Please do *NOT* contact me if you are: looking for an immediate sexual relationship (pictures, videos, meetup, etc.), are in a relationship of *any* kind or share your partners (whether online or offline), smoke, or have children. I'm interested in getting to know someone, on a platonic level, as well as seeing if we have chemistry before diving deep into this - I think trust is vital in d/s relationships, as well as knowing who the other person is. I'm a friendly, honest person, and looking for the same in turn. :)
I am a monogamous person - I remember this being an issue when I was on the Cage before. I am not interested in anyone who is married or dating (online or offline), has a mistress/master/slave/pet/etc, or is very open sexually (in a public way - such as someone who has self-explicit videos of themselves on their profile/s) it's simply not for me.
I also *do* believe that physical attraction is important.
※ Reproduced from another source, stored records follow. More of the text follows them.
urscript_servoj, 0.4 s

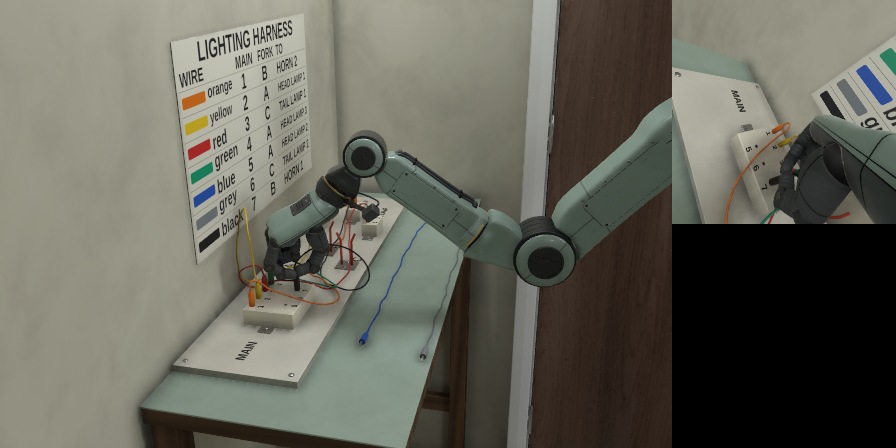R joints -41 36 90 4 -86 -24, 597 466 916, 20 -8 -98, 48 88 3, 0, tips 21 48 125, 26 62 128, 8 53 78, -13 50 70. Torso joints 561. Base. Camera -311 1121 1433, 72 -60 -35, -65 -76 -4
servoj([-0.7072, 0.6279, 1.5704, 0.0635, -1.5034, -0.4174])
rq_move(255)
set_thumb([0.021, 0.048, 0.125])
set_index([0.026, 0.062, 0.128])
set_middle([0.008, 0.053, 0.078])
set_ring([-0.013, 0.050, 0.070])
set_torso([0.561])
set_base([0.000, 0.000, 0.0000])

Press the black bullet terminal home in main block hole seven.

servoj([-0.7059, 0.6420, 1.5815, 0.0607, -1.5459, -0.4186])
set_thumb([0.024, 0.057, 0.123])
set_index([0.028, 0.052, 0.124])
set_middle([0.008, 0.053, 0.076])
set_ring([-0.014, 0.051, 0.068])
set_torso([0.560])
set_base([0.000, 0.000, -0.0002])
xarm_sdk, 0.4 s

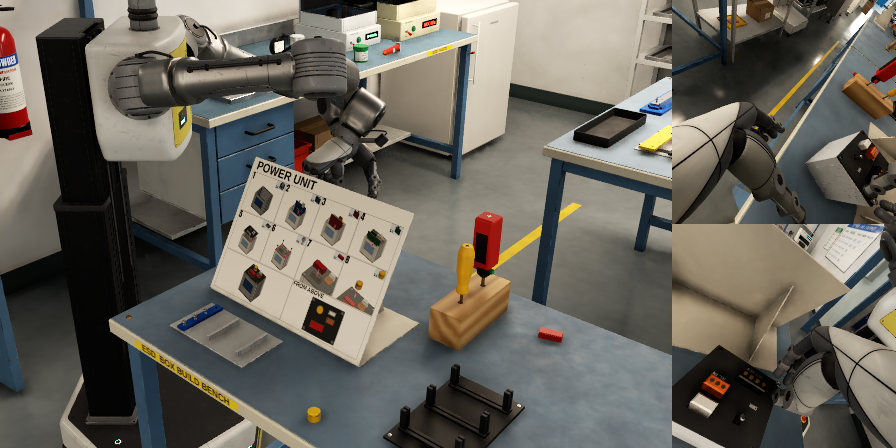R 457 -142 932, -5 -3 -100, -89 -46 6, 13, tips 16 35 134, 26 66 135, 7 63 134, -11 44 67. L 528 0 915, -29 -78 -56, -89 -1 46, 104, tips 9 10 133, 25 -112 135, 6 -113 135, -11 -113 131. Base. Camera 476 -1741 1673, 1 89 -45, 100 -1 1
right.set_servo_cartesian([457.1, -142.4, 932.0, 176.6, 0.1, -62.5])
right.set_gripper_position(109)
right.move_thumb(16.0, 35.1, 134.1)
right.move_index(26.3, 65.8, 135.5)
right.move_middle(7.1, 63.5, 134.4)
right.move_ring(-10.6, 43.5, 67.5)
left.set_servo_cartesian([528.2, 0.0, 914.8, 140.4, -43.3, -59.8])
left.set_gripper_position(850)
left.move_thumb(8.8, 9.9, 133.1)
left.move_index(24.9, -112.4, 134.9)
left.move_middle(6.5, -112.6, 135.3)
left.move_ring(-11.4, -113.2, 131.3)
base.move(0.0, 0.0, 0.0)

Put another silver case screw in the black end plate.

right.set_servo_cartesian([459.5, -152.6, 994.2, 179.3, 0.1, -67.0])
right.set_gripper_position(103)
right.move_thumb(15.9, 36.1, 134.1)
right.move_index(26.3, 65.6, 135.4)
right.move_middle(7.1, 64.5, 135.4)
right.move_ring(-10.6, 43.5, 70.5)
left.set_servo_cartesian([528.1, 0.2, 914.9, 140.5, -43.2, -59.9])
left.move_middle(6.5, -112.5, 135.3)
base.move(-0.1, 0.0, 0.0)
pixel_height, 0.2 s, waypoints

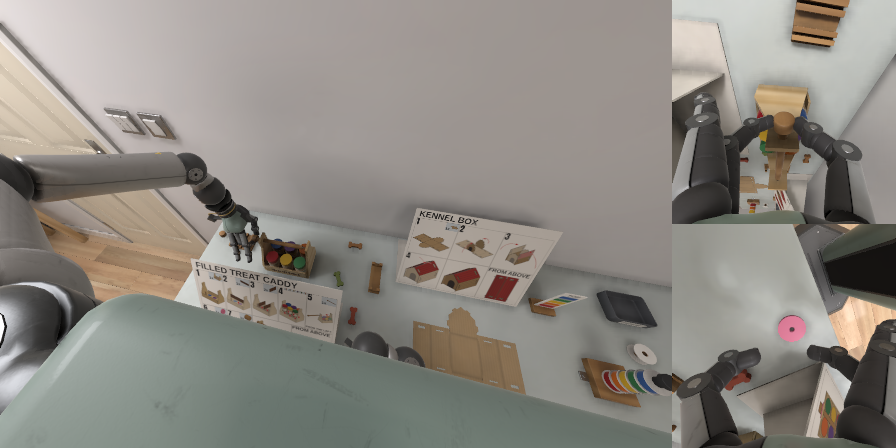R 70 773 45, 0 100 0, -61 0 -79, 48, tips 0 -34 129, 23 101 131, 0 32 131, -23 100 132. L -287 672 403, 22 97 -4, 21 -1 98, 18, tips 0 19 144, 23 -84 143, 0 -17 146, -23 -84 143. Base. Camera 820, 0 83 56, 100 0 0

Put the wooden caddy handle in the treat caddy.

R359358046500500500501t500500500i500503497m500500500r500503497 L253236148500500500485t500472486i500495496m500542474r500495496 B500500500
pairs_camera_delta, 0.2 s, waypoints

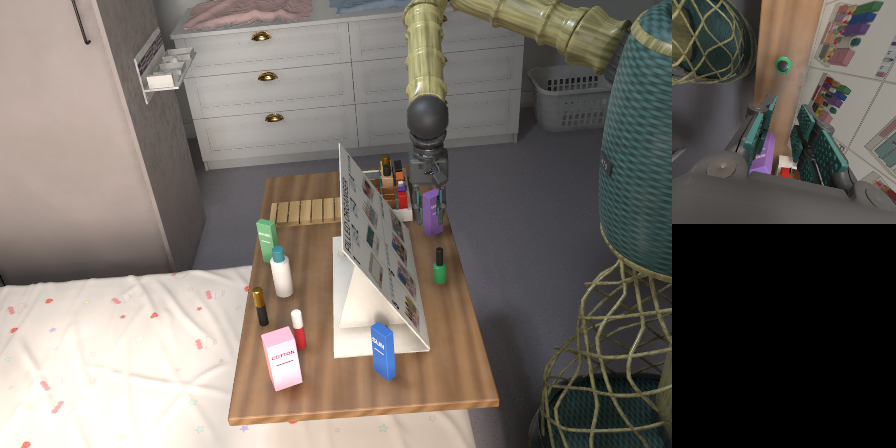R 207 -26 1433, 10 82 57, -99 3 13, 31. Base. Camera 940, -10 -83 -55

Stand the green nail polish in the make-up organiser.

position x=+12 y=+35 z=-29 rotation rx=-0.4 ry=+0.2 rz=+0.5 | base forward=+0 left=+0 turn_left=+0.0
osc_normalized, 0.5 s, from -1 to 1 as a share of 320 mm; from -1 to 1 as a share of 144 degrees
If we aren't attracted to each other's looks, I don't believe there's anything wrong with that. I'm not attracted to overweight/stout males, ones who aren't well-groomed, or if you look, well...creepy. I don't mind location (whether you're in the states or international - I'm used to LDRs!), ethnicity, or an age difference - I've always gravitated toward older men, though someone with children is a hard limit for me.
I've had people message me over and over, and was forced to change my number before because of this - if we aren't a match for each other, it's okay. There's truly someone for everyone, you and me included. :)
Just rejoined the Cage, after several months of inactivity, and sorting things out! I'm hoping to find an understanding dom, someone who can help me find my place, and share a connection with. :) Happy to chat with anyone (submissive/switch/dominant), just, please don't send me something creepy.